Investigators found that the fire had consumed the aircraft interior and halted at a point before the tail cone, and before burning the wings. The fire had consumed the cockpit instruments and had exposed the rear of the engine to thermal energy sufficient to melt aluminum, where accessory driven units were mounted.

The flora along side the aircraft was a combination of low-bush blue berries and 10 foot to 20 foot black spruce tree. This vegetation showed no thermal damage beyond 24 inches from the burned fuselage. Blueberries at 24 inches from the hull had not been burned.


The engine driven fuel pump drive shaft was found in the teardown to have sheared. The pump and shaft was sent to the Transportation Safety Board of Canada, for further metallurgical examination and analysis. The findings of that analysis indicate that failure was consistent with failure of the shaft due to seizure from rotation without fuel being present. (See attached report of that examination.)

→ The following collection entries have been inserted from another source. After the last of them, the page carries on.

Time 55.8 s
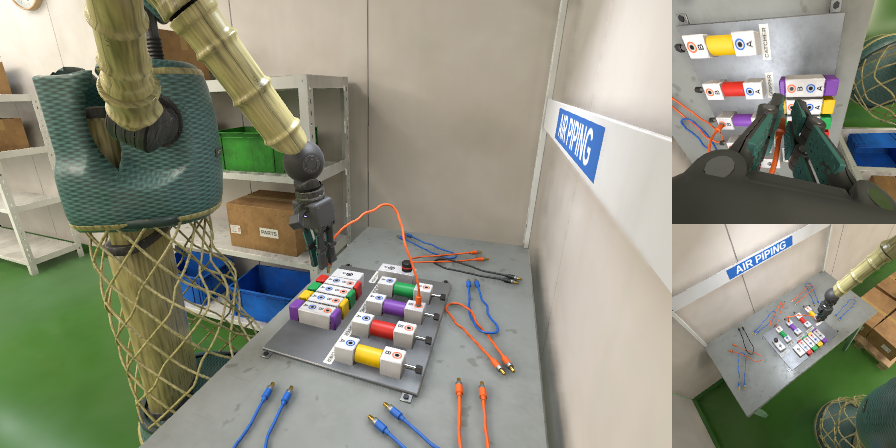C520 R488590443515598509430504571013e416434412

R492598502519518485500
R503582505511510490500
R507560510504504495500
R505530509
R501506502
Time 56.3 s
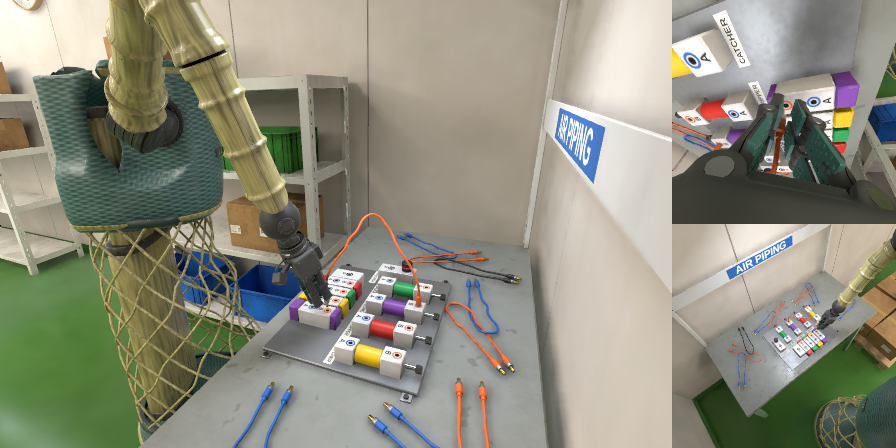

Investigators found that the operator had no records available to determine when the aircraft departed the remote locations or arrived at the next location. No fueling records were kept at the facility and no records were available to reconstruct the pilot's intended route of flight or names or numbers of passengers on board. No communications were maintained with the pilots operating in the remote areas. Flight following was limited to the arrival or non-arrival of the flight at the end of the day, however, no record of passengers was kept by the operator, except after the fact. Operations records of departures, pilot assignments and passenger names obtained by the investigators were in the form of a spreadsheet filled in by pencil with approximately 30% of the boxes erased or erased and rewritten. The company could not provide a record of the names of the passengers on board the accident airplane until the passengers were returned by Search and Rescue (SAR) aircraft.

The management of the company told investigators while receipts for passenger fares were made out, that the company "threw them away" the same day. Company management could not provide investigators with the fare records or "trip tickets" for the passengers of the accident flight, or any other passengers on the day of the accident, or the following day.

The Pratt & Whitney engine , R-1340-61, SN ZP103122, was examined and torn down at SeaAirmotive, Lake Hood, Anchorage, on August 26, 1993. The procedures and the findings of fact associated with that teardown is attached. (See report attached of FAA Airworthiness Inspector Ernest A. Keener, FSDO-03, party to the NTSB investigation).

All aircraft parts were released to Neil Webster, Professional Adjusters, Anchorage, as agent for the owner/operator.